The International Monetary Fund gave bad advice when it urged developed countries to impose fiscal austerity four years ago, the Fund’s own watchdog has concluded
“IMF advocacy of fiscal consolidation proved to be premature for major advanced economies, as growth projections turned out to be optimistic” the IMF’s Independent Evaluation Office (IEO) said in a report released today. The IEO added that excessive austerity has held back the global recovery.
The IMF enthusiastically backed the Coalition’s emergency budget in 2010, but reversed its position last year, urging the Chancellor to borrow more in the face of the weakness of the economy.
The IMF has also now urged the German government to enact a fiscal stimulus in order to prop up the tottering eurozone economy.
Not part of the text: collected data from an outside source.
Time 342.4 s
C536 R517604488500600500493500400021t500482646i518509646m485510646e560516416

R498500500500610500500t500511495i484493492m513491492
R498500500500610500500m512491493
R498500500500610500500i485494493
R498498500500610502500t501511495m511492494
The Fund has also been critical of deep US government spending cuts in recent years.
The IEO said that four years ago the IMF failed to understand that the so-called “fiscal multipliers” of government spending were higher in the wake of a global financial crisis, meaning that the impact of spending cuts and tax rises were more severe than in normal circumstances.
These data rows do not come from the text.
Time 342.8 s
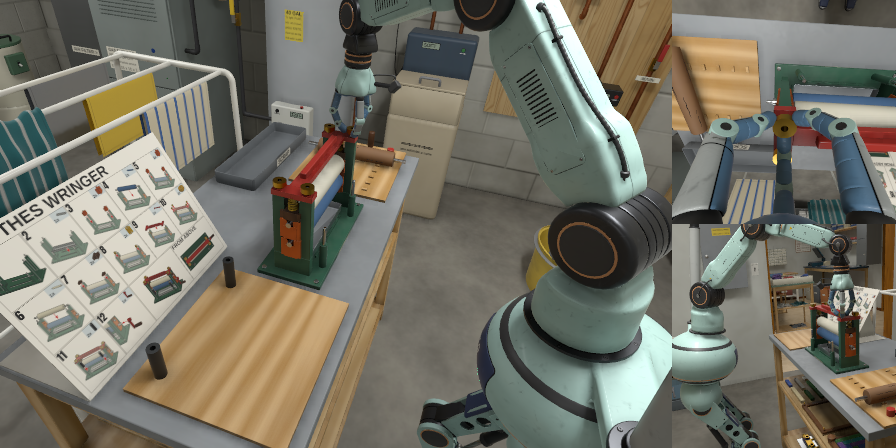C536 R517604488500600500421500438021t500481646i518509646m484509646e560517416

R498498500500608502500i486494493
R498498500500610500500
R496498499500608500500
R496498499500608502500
It also said that the Fund failed to appreciate the economic drag imposed by deleveraging households and companies in the wake of debt bubbles bursting.
The managing director of the IMF, Christine Lagarde, rejected the thrust of the criticism.
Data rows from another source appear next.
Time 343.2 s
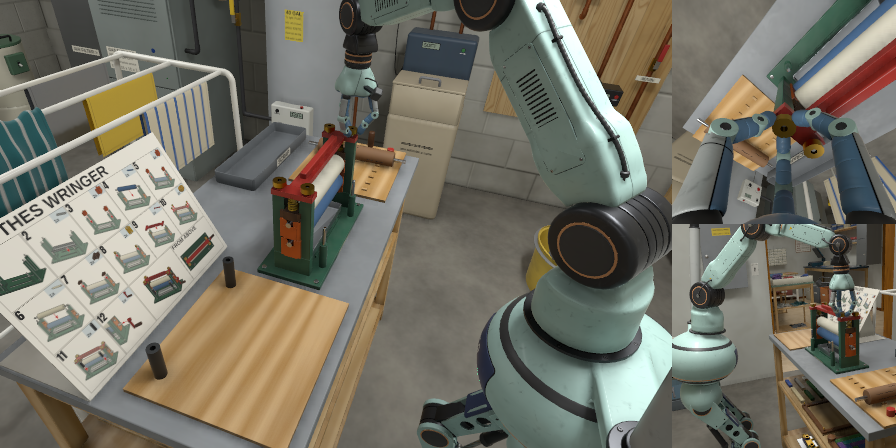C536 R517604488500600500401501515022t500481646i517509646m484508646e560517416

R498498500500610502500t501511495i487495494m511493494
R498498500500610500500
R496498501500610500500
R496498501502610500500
“Considering the information and growth forecasts available in 2010, I strongly believe that advising economies with rapidly rising debt burdens to move toward measured consolidation was the right call to make” she said in a statement. “This assessment is benefiting from hindsight”.
Ms Lagarde added that when it became clear the global growth outlook had deteriorated the IMF quickly changed its advice on the pace of fiscal consolidation.